Le visage de Jabez se fendit immédiatement d'un large sourire.

- Ce serait tout simplement fantastique ! Encore merci doct -

- Ahah, admonesta John.

- John. Je veux dire merci, John. Vous ne pouvez pas savoir comment ça me rassure de savoir que Monsieur Holmes est sur le coup !».

John le raccompagna jusqu'à sa division et se mit en quête de Sherlock. La prochaine fois qu'il devait revoir le sourire de Jabez Wilson, ce serait dans un encadré du journal moins de 24 heures plus tard.

Sous la photo du jeune policier se trouvait la ligne suivante : « porté disparu ».

A suivre …

(1) « … l'œuvre tout ! ». Le titre de cette fic n'a pas grand chose à voir avec la nouvelle dont elle s'inspire j'en ai peur ! Ces paroles sont prononcées par Holmes juste à la fin de La Ligue des Rouquins.
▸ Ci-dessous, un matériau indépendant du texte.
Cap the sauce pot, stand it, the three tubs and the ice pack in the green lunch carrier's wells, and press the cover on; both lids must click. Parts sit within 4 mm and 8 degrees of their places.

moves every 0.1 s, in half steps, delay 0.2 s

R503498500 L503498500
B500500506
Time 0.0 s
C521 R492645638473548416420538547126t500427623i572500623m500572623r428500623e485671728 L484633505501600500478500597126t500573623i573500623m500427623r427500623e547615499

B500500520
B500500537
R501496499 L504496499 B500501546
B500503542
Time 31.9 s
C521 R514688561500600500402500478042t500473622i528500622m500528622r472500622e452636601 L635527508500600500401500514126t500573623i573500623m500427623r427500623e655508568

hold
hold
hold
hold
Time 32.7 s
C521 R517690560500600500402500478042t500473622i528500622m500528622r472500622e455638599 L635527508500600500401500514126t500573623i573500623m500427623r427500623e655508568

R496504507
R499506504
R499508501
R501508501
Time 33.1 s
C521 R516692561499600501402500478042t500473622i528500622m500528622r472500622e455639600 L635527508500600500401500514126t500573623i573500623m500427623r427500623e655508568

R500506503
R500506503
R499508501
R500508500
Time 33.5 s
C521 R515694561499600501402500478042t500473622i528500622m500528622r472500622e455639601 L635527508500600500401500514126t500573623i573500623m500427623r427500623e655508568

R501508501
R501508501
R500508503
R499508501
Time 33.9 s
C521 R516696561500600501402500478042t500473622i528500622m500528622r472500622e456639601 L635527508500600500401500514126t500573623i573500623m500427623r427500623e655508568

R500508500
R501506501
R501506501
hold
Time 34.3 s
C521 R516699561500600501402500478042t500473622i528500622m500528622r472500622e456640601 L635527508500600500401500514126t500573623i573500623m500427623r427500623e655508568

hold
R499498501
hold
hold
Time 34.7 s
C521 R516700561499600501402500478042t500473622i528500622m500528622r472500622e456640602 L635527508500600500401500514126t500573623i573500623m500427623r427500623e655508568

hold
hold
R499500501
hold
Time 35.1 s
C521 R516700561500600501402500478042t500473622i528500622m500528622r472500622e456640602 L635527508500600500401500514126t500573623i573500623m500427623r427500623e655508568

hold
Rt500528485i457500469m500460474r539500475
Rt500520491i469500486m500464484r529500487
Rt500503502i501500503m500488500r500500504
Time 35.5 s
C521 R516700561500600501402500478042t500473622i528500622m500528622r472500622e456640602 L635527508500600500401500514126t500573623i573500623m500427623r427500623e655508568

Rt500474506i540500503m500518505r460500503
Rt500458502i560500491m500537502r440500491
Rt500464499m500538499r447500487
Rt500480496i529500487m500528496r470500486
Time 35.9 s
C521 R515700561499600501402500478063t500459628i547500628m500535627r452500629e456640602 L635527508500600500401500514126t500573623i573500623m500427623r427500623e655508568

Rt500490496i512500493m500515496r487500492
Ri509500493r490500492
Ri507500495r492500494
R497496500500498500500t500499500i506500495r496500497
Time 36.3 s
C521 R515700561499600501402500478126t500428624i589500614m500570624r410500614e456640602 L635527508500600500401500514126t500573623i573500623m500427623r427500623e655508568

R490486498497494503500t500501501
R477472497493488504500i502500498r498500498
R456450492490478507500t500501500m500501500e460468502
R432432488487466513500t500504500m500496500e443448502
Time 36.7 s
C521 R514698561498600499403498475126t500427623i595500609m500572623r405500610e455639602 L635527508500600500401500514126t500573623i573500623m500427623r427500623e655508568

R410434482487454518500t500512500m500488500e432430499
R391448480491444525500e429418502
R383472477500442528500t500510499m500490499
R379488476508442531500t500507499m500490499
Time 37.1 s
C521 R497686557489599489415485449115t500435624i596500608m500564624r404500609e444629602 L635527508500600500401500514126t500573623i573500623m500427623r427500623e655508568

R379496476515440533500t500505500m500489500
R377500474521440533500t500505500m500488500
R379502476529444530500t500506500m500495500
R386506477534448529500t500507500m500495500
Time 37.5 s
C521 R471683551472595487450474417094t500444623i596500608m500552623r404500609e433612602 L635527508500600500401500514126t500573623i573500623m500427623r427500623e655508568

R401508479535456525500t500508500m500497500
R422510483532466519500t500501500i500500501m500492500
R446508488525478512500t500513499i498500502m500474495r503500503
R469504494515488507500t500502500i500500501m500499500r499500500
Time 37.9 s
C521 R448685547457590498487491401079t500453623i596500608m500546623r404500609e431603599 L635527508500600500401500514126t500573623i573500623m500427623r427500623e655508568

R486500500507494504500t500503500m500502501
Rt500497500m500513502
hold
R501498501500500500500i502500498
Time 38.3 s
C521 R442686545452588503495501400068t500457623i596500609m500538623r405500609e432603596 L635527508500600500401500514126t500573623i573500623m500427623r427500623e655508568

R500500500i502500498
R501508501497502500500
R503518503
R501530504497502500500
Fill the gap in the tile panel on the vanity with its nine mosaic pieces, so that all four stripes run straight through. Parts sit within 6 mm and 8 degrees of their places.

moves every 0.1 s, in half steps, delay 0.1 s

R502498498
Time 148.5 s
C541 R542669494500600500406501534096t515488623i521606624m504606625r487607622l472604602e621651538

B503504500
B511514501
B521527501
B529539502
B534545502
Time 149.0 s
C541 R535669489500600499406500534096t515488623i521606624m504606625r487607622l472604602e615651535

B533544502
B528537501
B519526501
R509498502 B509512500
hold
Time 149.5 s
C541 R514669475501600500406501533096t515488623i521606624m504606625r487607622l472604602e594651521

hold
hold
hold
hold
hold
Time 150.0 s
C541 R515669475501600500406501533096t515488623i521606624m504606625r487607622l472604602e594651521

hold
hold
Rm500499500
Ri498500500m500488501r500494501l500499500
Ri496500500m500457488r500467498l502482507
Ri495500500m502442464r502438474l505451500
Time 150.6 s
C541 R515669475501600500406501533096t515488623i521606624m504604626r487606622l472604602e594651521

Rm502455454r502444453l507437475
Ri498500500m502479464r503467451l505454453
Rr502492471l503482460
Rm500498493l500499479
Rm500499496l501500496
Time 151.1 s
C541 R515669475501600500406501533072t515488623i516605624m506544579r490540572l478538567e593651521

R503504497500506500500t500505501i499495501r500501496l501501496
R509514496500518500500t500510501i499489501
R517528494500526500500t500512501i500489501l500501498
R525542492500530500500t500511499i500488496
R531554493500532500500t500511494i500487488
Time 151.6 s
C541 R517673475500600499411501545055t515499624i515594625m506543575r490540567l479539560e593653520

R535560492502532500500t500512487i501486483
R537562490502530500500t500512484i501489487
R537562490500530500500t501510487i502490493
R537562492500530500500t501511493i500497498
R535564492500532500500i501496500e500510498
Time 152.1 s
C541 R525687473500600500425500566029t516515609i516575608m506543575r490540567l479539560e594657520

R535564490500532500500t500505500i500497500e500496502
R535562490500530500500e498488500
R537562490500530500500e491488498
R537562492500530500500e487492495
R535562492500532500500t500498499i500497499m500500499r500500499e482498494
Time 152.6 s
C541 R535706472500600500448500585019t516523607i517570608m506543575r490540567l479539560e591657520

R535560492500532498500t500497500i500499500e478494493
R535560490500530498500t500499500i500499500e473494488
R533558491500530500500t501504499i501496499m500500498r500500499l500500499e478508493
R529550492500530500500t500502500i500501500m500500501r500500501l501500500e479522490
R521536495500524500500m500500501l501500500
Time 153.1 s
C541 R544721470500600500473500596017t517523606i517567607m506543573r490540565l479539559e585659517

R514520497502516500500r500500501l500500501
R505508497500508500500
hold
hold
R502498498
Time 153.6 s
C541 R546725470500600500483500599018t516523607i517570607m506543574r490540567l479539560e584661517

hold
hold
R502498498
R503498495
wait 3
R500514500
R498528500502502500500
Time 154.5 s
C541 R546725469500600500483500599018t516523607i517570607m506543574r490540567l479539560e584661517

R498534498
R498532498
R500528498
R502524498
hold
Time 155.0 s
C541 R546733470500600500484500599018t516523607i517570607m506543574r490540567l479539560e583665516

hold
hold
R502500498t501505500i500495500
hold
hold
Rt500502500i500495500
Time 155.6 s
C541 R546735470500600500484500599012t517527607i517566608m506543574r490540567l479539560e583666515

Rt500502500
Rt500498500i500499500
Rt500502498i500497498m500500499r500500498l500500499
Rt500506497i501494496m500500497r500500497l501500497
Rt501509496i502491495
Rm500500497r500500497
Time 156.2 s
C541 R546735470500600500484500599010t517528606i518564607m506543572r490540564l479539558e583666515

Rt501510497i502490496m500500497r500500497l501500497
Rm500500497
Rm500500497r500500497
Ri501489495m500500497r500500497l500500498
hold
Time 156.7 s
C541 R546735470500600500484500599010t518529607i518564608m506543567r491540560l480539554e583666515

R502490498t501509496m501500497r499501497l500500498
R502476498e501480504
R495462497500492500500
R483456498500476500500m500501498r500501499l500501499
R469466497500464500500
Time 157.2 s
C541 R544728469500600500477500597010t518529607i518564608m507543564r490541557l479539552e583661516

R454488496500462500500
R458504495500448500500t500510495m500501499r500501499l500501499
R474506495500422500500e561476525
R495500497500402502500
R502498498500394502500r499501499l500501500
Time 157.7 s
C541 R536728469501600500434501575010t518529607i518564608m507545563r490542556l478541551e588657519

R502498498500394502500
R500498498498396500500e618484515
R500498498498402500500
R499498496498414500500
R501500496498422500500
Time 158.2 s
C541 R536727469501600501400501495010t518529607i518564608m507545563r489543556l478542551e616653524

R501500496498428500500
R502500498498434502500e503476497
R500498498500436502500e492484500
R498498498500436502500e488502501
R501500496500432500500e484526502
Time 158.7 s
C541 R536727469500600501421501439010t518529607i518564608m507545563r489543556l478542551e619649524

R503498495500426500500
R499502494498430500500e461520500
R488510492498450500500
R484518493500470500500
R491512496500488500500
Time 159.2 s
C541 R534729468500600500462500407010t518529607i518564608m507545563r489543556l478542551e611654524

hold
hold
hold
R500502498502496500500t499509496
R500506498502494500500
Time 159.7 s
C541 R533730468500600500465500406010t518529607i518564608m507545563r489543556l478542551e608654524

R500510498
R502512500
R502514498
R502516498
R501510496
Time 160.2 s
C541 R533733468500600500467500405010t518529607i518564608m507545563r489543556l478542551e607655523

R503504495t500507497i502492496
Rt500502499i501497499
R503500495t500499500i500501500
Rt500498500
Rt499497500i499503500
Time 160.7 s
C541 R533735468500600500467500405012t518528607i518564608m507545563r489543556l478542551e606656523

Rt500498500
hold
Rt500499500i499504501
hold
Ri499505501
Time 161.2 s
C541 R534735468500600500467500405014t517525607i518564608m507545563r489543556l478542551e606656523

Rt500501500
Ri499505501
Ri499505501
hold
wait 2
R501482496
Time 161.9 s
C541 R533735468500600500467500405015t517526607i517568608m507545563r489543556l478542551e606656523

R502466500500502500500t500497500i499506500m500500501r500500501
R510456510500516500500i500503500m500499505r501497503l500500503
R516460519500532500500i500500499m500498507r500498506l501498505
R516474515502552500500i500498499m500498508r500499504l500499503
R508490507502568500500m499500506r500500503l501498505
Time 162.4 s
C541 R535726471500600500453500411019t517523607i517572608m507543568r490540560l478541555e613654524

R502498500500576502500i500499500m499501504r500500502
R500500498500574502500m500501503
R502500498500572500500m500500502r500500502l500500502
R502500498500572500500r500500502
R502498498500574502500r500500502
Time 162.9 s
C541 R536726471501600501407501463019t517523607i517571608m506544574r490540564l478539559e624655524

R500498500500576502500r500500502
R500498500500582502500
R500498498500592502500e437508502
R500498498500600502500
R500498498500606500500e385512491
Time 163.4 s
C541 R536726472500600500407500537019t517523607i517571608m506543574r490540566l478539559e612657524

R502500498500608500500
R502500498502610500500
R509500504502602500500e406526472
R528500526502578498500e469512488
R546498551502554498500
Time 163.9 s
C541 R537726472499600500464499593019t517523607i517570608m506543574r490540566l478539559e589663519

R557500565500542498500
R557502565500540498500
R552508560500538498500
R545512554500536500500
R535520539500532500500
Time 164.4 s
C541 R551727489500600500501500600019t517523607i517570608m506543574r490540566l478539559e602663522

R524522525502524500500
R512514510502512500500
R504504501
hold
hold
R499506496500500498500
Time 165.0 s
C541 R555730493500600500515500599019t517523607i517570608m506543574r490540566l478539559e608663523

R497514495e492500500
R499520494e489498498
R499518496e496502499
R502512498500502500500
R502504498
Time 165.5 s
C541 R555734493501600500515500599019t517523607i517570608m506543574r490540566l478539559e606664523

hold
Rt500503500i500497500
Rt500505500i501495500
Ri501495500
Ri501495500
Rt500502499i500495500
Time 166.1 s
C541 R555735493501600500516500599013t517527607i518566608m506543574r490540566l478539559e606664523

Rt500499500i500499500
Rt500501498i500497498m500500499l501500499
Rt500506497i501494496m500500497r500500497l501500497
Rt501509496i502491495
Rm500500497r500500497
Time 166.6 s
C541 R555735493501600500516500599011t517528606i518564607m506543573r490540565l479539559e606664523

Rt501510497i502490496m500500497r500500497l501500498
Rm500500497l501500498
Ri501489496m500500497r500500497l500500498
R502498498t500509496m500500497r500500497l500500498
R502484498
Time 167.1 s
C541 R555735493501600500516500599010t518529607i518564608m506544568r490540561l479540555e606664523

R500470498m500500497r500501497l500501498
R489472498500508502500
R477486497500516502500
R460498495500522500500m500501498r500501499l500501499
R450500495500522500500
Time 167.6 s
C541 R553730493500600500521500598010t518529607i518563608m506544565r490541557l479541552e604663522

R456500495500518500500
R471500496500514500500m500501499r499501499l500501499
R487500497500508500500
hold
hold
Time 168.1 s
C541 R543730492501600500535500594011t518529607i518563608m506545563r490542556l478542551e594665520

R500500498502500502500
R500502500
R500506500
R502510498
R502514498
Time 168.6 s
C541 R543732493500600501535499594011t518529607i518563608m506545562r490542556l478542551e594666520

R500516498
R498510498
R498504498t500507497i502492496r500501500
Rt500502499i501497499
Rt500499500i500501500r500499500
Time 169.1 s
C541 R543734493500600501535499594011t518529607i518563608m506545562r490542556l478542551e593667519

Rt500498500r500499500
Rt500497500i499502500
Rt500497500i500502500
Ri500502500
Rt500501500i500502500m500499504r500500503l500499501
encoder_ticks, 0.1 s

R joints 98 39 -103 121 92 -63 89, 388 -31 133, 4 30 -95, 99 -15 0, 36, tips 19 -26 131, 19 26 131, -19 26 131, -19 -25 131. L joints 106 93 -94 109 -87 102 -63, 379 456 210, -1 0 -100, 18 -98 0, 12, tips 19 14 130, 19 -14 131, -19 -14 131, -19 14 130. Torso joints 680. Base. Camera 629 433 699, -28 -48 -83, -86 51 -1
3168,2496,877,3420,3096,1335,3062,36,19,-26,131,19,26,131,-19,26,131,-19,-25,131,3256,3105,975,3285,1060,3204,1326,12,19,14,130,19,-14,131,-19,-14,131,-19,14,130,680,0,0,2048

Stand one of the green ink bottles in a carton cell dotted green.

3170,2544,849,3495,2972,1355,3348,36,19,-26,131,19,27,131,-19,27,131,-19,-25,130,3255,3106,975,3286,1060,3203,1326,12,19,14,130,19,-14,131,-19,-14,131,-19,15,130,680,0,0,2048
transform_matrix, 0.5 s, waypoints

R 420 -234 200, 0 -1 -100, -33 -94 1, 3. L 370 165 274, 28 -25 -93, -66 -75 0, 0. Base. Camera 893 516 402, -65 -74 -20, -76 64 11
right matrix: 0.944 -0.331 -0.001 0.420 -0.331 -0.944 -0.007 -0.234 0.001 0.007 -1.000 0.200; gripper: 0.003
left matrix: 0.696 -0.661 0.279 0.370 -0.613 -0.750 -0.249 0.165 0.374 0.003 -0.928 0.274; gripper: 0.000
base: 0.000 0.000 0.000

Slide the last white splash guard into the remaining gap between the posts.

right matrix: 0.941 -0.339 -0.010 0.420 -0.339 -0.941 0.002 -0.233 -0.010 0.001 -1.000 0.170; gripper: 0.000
Il cite Flaubert (correspondance avec George Sand) : «(…) les convictions m'étouffent. J'éclate de colères et d'indignations rentrées. Mais dans l'idéal que j'ai de l'Art, je crois qu'on ne doit rien montrer des siennes, et que l'Artiste ne doit pas plus apparaître dans son œuvre que Dieu dans la nature. L'homme n'est rien, l'œuvre c'est tout ! ». Un petit hommage à une grande plume française.

(2) Un lithopédion est un fœtus issu d'une grossesse extra-utérine et non expulsé. Pour la protéger de l'infection que causerait inévitablement la décomposition du fœtus mort, le corps de la mère calcifie ce dernier. C'est ce processus que je trouve fascinant ainsi que l'incroyable tolérance du corps humain face à ce corps étranger ! Peu de cas de lithopédions ont été médicalement recensés, et ceux qui l'ont été sont le plus souvent le cas de femmes non suivie médicalement. Le cas le plus célèbre est sans doute celui de Sens (1582). Le dernier cas connu est celui d'une chinoise de 94 ans qui a porté le fœtus mort pendant près de 60 ans.

(3) S'il faut en croire notre ami Wikipédia, tout tir au-delà de 1250 m est considéré comme exceptionnel (le record approcherait les 2,8 km). Dans ASIP, John exécute un très beau tir, moins exceptionnel par la longueur que par les conditions de sa réalisation : à travers une vitre, sans viseur, dans l'obscurité et surtout de la main droite (il est gaucher) !

(4) Beauté fatale des années 40 à Hollywood, Rita Hayworth est la célèbre interprète de Gilda, superbe rousse plantureuse. Pour info, ce n'était pas sa couleur naturelle. En fait, Rita Hayworth est même connue pour avoir été, à cette époque, une des rares stars a accepter de changer de couleur de cheveux (les siens étaient noirs). Rousse dans Gilda en 1946, elle apparaît blonde comme les blés dans The Lady from Shanghai en 1947.